If you’re down to the last frontier of turning cash into a marginal gains, the Aero Optim miniature, modular wind tunnel system is for you. Comprised of 27″ x 27″ x 57″ fan blocks, a strain gauge platform, and the control station and software, you can build it only as small or big as you need it…
Designed and built by Japan Wind Tunnel Manufacturing, the Aero Optum system is an open-air wind tunnel that has the same air flow controls as a large scale, fixed tunnel. The fan is situated between grates that diffuse and straighten the airflow, normalizing the breeze across a space nearly equal to its footprint.
Meaning, if you have the three fans stacked as shown here (which is what they recommend for testing a single rider on a bike), you’d end up with a roughly 2′ x 6′ river of air flowing over you.
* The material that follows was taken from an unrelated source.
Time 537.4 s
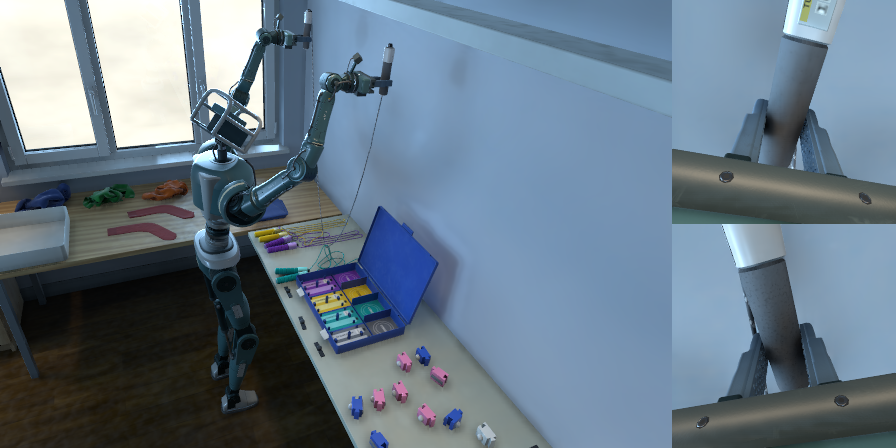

The fans can blow from 3.6km/h (2.2mph) up to 54km/h (33mph), simulating the full range of normal riding speeds. And, since they’re controlling it’s flow, they say wind speed is consistent across the entire cross section, like it would be out in the real world.
Getting the wind is only part of the package. You need to be able to measure the drag, and that’s where their strain gauge platform comes in. They say it’s strong enough to handle full power sprints, yet sensitive enough to detect changes as small as changing your jersey.
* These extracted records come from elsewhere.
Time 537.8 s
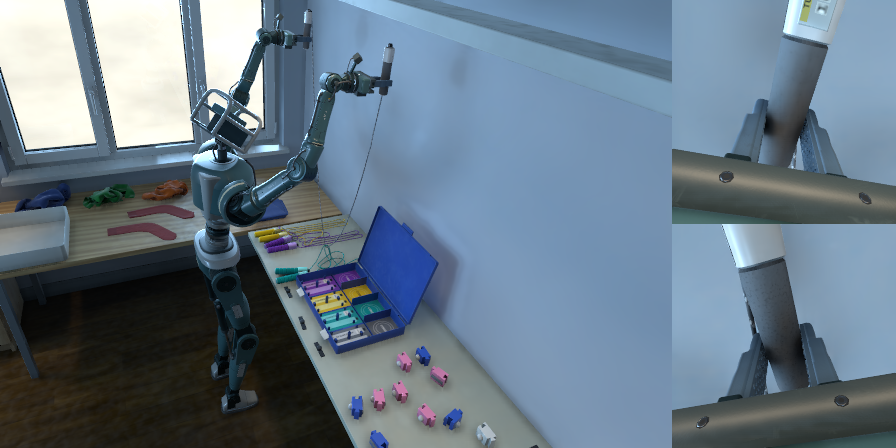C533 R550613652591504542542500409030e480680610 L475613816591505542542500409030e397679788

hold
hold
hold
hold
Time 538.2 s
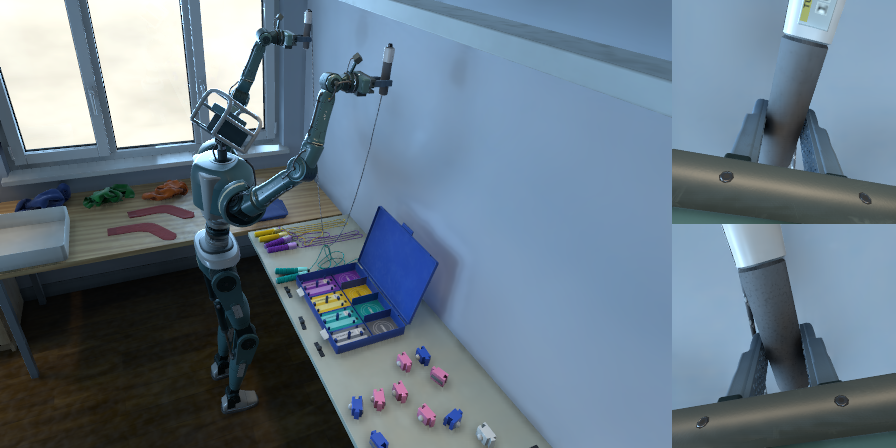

Equipped with axle mounts and a roller, it lets you sit on the bike normally and pedal. To measure your drag, you hold a position (pedaling or not) for 10 seconds while someone starts the test.
After 10 seconds, the data gets tallied into a bar graph on the right. For the test results shown above, the first position (#1 blue line) had ~5.3 N of drag. The second position (#2 blue line) had about ~5.5 N of drag. Their staff record, with one of their guys doing a full Superman position, achieved a ~2.4 N drag.
For reference, I sat on it in normal clothes with hands on the hoods and logged ~5.4 N, then rested my elbows on the aero drops and it dropped about 20%…which is a huge gain.
Since it’s modular, you can piece them together as needed, or just get one for small parts testing…though you’d still need some way of measuring drag if you wanted hard numerical data.
The setup shown with the full bike would retail for €220,000 (about $261,000 as of this story going live), excluding the bike. You’ll also need a bit of space for it, as they recommend at least 3m behind and beside it, a 4m ceiling height, and 5m distance in front of the fans (where the bike is).
While the cost and space makes it a bit impractical for most, we could see some bike shops in triathlon-heavy and affluent markets being able to amortize this into their business model. Regardless of whether it’s as accurate as a normal wind tunnel, the data is still valuable for anyone trying to optimize their bike setup, kit, and riding position. Or just have a cool story to tell after they’ve run out of ways to bring up their Ironman race.